The consistent increase in frequency and severity of data breach incidents, coupled with the introduction of data privacy regulations such as GDPR and CCPA (recently amended by the CPRA), is encouraging organizations to revisit their privacy operations and how they handle their consumers’ personal information.
Data discovery is the process of reviewing databases to identify personal information (PI) and determine whether it falls within California Consumer Privacy Act (CCPA) governance or is a permitted business exemption. PI can exist in any number of places within an organization.
The quest for better handling, management, and protection of consumers’ personal information begins with fully understanding the concept of “CCPA Data Discovery” and following the step-wise process to ensure CCPA compliance.
How Data Discovery Contributes to Data Protection
Organizations are churning out 44 zettabytes of data on an average daily basis, and the number just keeps increasing every year. However, the mass production of data isn't the primary concern here. Rather, a significant volume of data is in an unstructured format, scattered across emails, spreadsheets, invoices, IoT, or rich media. IDC forecasts that 85% of data will be in an unstructured format by 2025.
Helps Design Security Controls
A robust data discovery mechanism can help organizations gain high visibility into where the data resides in structured and unstructured systems, classify that data, catalog it under a single repository and tag it according to its regulatory status and its sensitivity and confidentiality.
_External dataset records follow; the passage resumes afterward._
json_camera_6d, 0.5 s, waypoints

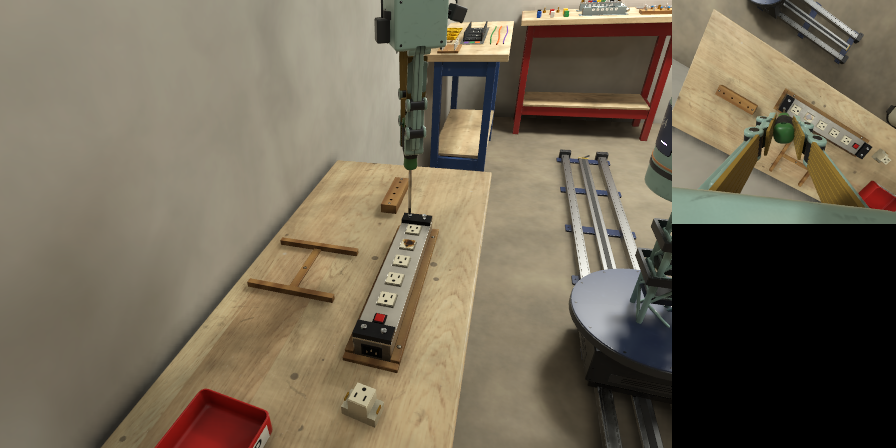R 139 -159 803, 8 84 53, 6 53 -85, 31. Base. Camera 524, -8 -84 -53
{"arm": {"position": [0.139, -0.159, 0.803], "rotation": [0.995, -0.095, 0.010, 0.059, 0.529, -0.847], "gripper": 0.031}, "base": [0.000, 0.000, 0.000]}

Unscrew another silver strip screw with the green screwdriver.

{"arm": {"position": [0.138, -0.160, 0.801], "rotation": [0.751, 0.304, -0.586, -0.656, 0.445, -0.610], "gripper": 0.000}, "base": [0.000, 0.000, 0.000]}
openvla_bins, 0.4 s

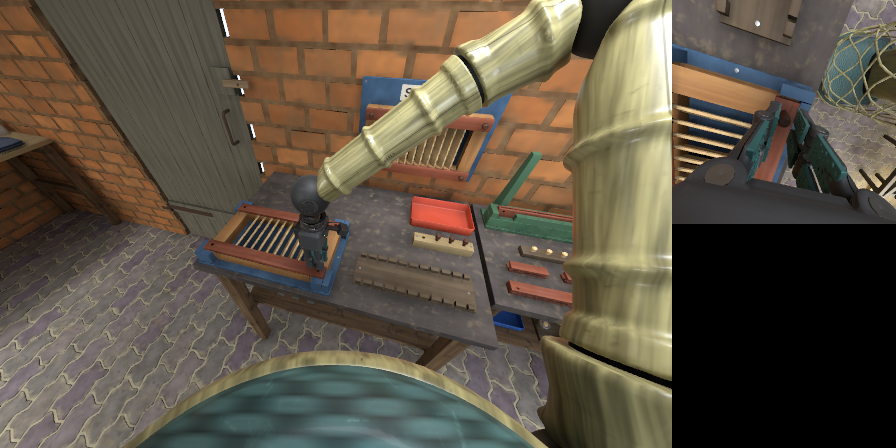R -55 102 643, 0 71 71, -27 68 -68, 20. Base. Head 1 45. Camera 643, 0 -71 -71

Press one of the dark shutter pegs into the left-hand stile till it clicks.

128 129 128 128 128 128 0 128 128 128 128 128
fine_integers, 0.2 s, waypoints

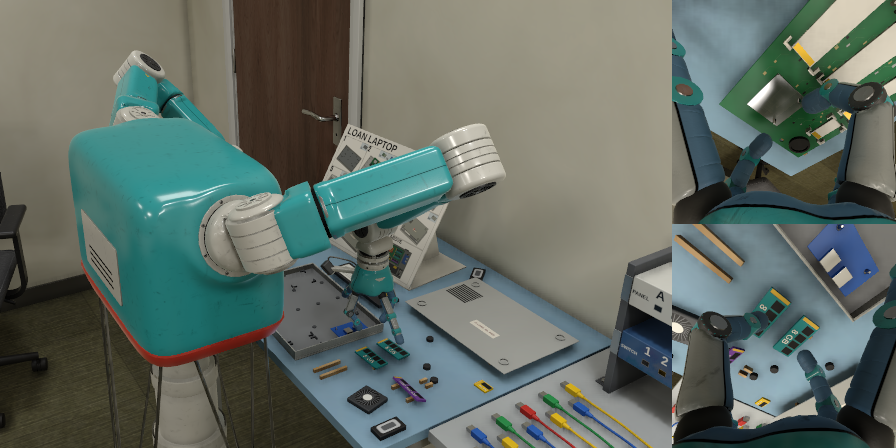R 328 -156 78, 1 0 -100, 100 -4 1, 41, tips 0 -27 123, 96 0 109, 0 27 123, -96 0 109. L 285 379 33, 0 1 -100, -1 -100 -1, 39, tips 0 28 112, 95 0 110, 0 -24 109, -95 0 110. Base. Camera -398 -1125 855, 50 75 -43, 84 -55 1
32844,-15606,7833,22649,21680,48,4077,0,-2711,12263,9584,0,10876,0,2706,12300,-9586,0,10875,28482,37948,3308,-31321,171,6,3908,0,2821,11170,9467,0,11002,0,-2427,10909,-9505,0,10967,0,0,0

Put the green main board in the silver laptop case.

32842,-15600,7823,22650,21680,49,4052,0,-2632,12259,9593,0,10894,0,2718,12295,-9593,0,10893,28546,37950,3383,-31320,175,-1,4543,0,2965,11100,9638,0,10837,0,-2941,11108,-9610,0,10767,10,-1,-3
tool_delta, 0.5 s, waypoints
With this classification, organizations determine the security posture of the residing data in their hyper-scale environments and set security measures accordingly.
Eliminates False Positives
Moreover, there's a lot of ambiguity involved when it is about PI or sensitive information. Just about anything can be deemed PI, such as name, email address, social security number, credit card number, consumers' location, biometrics information, etc. With traditional discovery practices, IT teams tend to get lost in the ambiguity that the definition of PI carries under the CCPA regulation, which ultimately gives rise to false positives.
Consequently, IT teams spend 25% of their time and effort wading through false positive or false negative alerts, which drastically affect their productivity and the ability to take timely measures.
Smart data discovery systems help organizations save time by efficiently reducing ambiguity and resolving false positives using contextual analysis, artificial intelligence, and machine learning.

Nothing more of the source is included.